One day while mindlessly scrolling through my Facebook dashboard, I came across a rather interesting and polarising post. It was a Daily Mail article (yuck!) about a mother who received backlash after charging her sixteen year-old daughter rent. I knew that the comments section would be a mess, but I took a peek anyway. It’s one of my guilty pleasures.
Oh boy, was I right.
The comments were packed with older people who deemed the mother to be in the right. They had many different names for it; rent, lodging, board, ‘a dig’, the list went on. The sentiment was the same across the whole board: If you did not pay for it, you were a spoiled brat. Several comments called children who lived rent-free to be “leeching” off their parents or even the equivalent of “squatters” in their parents’ homes.
I don’t pay rent to my parents, does that make me spoilt? Behaviour-wise, I can admit my parents put up with a lot, but in terms of money? I come from a middle-class immigrant family, we’re certainly comfortable but we’ve never been especially wealthy. I’ve also been working since age fifteen and pay for my own clothes, food, activities, and transport. There’s no way I could be spoilt!

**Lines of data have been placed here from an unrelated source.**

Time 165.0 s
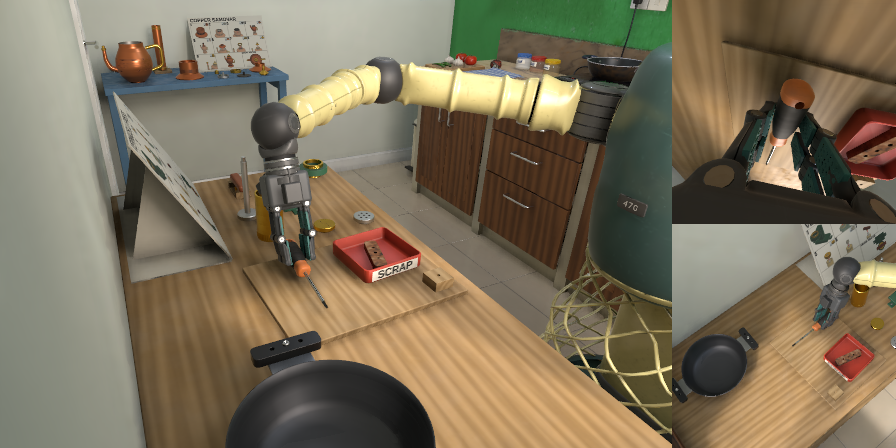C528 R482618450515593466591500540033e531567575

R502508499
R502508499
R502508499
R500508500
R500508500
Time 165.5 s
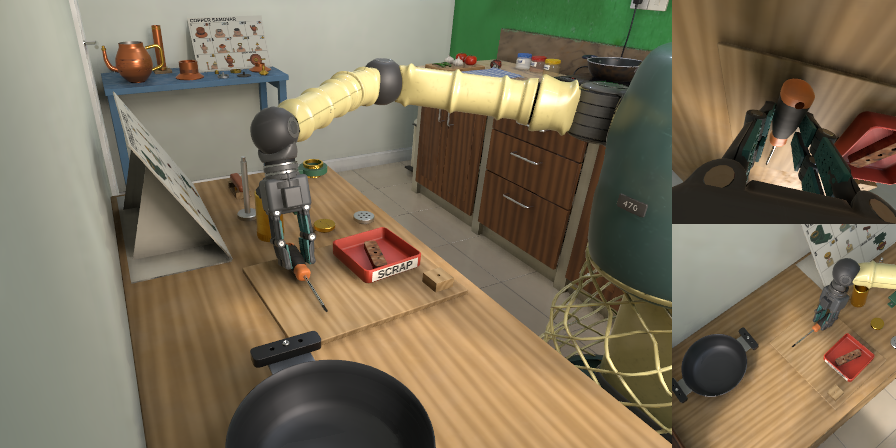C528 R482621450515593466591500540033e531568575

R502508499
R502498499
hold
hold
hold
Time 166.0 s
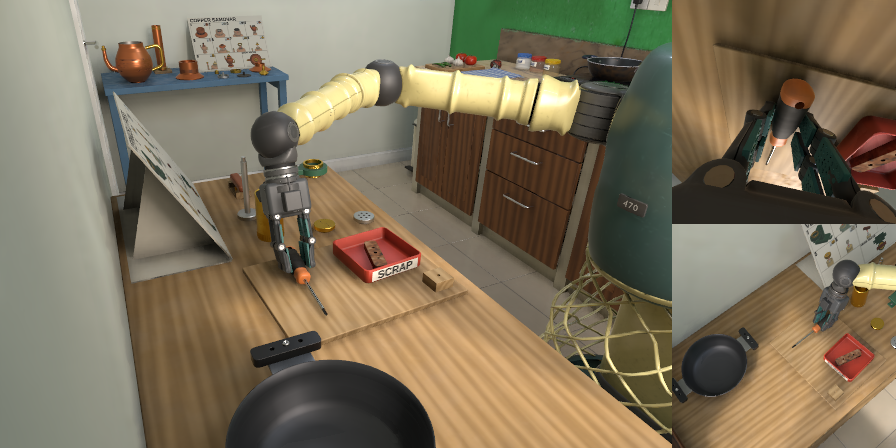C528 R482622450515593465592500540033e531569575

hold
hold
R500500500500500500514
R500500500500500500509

Now, I do agree that asking your gainfully employed children to pay for things like a phone plan or their own petrol is reasonable. It teaches fiscal responsibility. Of course, all households are different. Financial constraints may mean that children need to contribute their earnings to support the rest of the family. However in other circumstances where family finances are not a question, to charge your underage children rent to live in their own home under the pretense that otherwise they are freeloading is a completely different thing altogether. It strains the relationship and further conditions an already struggling generation to accept a highly exploitative housing market they will soon be forced to enter.
I suppose my primary gripe in this debate is with those parents who glorify the idea of their children “paying their dues” to them. What does logic and language like that do but enforce the idea that children are burdens on parents rather than a responsibility that they chose to take on? Children aren’t leeching off of their parents, their parents chose to have them knowing their responsibility. Providing them with food, clothing, and shelter is the bare minimum of what a parent should do; it’s a familial duty, not a service that can be monetised and put on a tab. To make children feel guilty for these things is also a sign of somewhat abusive behaviour as well.
Overall, I’ve found this to be a very Western perspective. As a Filipino woman myself, my parents follow Asian cultural beliefs on the topic. They’re happy to care for and house me well into adulthood and until I’m ready to move out on the expectation that once they themselves get old, I’ll return the favour and do the same for them. This custom emphasises a strong bond between family members and connections between generations, everyone is taken care of, rather than forced to fend for themselves in the name of “proving one’s worth.” I find it’s a very wholesome and wise way of approaching the topic, especially in this economy where it looks like the only way I’ll be able to move out is in several years’ time with four other people crammed into one sharehouse.